Una variazione significativa del setting riguarda le condizioni abitative nella fase più restrittiva del lockdown. Una quota importante ha vissuto il confinamento da solo (il 16% per la ricerca (K) e il 27% per la (S) ) il che non solo ha comportato consumare in solitudine, spesso in controtendenza con il pre lockdown, ma anche avere maggiori difficoltà nell’approvvigionamento, salvo per chi ha mantenuto un lavoro all’esterno e dunque una parziale mobilità. Una parte ha convissuto con il/la partner (il 34% e il 22% rispettivamente), i genitori (il 26% e il 24%) e i figli (il 7% e il 6,6%): una convivenza che, quando il consumo non era abitudine nota e condivisa, è stato fattore di maggior stress e ulteriore difficoltà nella gestione del proprio uso. Infine, se il consumo di cannabis risulta tra i più stabili, nonostante le variazioni di prezzo e qualità siano notevoli (vedi più avanti), è anche perché qui le variazioni di setting incidono di meno: il consumo infatti è spesso dentro una routine quotidiana, domestica, ed è anche non raramente una abitudine solitaria. Nel complesso quindi sono i consumi fortemente situati in setting di socializzazione a subire i maggiori decrementi.
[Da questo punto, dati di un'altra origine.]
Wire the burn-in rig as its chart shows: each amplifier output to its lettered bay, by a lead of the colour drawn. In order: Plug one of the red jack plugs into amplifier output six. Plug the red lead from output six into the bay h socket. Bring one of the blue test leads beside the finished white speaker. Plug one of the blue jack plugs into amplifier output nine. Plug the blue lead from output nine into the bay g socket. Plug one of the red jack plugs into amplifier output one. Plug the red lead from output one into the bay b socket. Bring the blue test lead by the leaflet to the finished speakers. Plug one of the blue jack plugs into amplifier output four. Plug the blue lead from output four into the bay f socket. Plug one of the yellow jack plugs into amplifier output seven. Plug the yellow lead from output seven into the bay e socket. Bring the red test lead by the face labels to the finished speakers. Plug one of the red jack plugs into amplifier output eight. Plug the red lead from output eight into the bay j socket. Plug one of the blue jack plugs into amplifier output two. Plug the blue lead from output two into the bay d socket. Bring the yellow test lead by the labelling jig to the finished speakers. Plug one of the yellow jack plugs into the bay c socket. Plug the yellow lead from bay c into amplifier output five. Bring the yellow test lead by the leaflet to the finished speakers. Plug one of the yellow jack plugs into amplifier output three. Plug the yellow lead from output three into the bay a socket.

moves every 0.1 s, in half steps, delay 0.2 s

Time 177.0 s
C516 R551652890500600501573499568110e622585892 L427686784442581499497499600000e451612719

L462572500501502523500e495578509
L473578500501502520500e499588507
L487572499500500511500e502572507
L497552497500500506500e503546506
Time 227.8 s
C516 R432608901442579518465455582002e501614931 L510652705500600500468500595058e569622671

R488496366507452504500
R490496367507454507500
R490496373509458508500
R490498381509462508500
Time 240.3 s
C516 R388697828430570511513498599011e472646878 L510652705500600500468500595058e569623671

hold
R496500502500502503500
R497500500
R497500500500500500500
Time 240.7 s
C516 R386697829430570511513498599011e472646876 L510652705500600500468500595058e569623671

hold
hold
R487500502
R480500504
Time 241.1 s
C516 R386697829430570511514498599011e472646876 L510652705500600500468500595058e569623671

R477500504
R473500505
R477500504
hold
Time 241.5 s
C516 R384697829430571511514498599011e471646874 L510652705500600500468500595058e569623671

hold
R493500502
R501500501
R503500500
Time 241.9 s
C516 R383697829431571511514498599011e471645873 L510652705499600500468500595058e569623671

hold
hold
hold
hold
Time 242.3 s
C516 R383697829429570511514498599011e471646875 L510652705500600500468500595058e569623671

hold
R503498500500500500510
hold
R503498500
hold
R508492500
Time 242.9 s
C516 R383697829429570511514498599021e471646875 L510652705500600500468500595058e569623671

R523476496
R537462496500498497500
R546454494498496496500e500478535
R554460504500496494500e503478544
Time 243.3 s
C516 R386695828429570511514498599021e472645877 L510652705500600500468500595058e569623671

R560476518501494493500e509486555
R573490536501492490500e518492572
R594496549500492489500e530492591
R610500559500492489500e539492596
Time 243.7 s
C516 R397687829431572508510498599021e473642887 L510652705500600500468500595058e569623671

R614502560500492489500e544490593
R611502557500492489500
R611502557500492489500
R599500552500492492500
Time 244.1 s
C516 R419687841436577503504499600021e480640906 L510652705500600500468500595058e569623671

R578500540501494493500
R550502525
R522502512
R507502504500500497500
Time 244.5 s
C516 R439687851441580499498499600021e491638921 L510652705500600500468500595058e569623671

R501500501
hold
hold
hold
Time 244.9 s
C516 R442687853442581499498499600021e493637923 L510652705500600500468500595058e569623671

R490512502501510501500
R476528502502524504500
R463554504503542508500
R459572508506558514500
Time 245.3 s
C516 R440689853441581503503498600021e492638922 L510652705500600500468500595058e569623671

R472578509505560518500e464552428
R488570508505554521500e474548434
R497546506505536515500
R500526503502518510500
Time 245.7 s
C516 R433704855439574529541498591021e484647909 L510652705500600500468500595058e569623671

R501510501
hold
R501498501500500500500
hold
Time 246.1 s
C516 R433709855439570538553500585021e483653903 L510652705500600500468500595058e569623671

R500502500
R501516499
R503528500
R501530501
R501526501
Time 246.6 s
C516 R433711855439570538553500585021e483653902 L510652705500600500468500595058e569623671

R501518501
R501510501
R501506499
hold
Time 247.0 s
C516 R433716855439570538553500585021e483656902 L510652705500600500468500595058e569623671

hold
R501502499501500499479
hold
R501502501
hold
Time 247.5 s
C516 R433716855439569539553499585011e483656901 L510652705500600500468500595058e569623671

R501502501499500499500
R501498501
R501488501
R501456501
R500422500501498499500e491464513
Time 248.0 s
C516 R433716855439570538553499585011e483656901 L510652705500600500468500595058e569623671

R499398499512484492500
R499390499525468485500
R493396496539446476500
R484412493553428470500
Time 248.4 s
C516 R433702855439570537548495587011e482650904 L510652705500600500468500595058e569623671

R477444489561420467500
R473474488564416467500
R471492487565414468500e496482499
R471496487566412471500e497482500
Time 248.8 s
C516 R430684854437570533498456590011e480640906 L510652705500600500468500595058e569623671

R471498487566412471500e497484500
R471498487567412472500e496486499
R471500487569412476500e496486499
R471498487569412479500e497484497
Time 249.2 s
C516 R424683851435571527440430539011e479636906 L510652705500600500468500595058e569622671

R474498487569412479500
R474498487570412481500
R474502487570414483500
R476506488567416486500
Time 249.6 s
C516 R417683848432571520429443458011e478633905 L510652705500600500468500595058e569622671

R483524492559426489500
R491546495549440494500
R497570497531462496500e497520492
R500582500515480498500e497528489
Strategie di accesso alle droghe. Tutte le ricerche segnalano maggiori difficoltà nell’accesso alle sostanze rispetto al periodo pre-lockdown: nella ricerca #T, il 63% ha avuto difficoltà nel contattare il pusher di fiducia, il 70% ha avuto grossi problemi con gli spostamenti necessari per effettuare gli acquisti e il 62% dichiara difficoltà a trovare la sostanza ricercata. Inoltre, nel 58% dei casi ci sono stati orari limitati di vendita e nel 36% è cambiato il luogo dello spaccio. Queste difficoltà tuttavia non paiono significare, a giudicare dall’andamento dei consumi, una reale indisponibilità delle droghe sul mercato, che di contro sembra essersi riorganizzato con notevole rapidità (vedi paragrafo successivo). Circa la metà dei consumatori di tutte e tre le ricerche mantengono il rapporto con i pusher di fiducia, fattore questo relativamente protettivo, per loro, e segnale di significativa resilienza del mercato; va segnalato che circa il 14% del campione (K) dichiara di aver rinunciato ad acquistare alcune sostanze perché non era accessibile il pusher di riferimento, il che rivela una strategia di regolazione basata sulla ricerca di maggior sicurezza in tema di qualità.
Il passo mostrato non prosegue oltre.